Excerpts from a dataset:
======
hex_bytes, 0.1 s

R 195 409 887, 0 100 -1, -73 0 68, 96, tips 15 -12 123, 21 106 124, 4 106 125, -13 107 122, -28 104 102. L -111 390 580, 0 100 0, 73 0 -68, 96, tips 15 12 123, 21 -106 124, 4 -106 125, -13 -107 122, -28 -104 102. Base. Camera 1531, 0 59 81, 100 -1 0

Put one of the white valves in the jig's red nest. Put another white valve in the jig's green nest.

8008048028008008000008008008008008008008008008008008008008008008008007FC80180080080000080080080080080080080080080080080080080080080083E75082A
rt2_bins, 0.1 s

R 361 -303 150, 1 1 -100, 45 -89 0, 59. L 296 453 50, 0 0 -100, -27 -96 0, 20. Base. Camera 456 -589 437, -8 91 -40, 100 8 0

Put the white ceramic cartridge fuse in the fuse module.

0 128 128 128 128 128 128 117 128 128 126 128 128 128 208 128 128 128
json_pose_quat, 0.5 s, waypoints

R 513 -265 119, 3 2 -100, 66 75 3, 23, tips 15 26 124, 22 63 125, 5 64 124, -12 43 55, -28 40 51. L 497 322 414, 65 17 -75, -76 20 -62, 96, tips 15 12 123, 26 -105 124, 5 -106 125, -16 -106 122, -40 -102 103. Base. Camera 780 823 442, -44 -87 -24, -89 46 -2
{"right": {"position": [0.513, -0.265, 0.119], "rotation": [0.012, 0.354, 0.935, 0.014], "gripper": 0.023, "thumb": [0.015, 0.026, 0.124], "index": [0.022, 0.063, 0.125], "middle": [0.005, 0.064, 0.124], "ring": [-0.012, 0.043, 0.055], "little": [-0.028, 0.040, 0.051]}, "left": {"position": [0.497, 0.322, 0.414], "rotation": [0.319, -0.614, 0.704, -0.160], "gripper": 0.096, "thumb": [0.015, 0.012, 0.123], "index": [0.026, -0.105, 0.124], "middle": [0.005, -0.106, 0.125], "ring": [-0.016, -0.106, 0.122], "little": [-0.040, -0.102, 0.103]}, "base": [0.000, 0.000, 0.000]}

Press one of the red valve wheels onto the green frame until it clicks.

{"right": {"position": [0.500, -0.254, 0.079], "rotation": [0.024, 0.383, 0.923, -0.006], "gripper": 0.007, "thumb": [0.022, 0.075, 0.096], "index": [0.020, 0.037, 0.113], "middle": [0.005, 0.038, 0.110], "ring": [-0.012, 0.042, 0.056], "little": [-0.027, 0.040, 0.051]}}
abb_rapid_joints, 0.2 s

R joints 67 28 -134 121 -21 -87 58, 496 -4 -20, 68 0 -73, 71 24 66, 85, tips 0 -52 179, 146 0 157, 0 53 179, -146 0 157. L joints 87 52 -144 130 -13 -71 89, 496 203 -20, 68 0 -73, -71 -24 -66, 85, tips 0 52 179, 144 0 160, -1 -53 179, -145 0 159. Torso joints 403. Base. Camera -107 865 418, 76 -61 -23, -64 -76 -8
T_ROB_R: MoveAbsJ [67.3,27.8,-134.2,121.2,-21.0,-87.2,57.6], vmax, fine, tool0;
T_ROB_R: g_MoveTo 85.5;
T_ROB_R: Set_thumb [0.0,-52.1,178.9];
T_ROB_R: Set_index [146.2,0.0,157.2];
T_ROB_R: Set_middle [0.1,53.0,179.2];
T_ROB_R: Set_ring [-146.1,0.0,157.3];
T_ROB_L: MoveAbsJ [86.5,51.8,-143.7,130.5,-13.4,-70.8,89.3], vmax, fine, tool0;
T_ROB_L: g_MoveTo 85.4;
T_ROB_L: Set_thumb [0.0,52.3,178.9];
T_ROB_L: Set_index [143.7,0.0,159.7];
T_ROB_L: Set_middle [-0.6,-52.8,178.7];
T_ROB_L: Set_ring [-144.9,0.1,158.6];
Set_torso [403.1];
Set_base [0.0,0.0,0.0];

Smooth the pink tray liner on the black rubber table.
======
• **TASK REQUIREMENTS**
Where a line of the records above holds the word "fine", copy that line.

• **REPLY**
T_ROB_R: MoveAbsJ [67.3,27.8,-134.2,121.2,-21.0,-87.2,57.6], vmax, fine, tool0;
T_ROB_L: MoveAbsJ [86.5,51.8,-143.7,130.5,-13.4,-70.8,89.3], vmax, fine, tool0;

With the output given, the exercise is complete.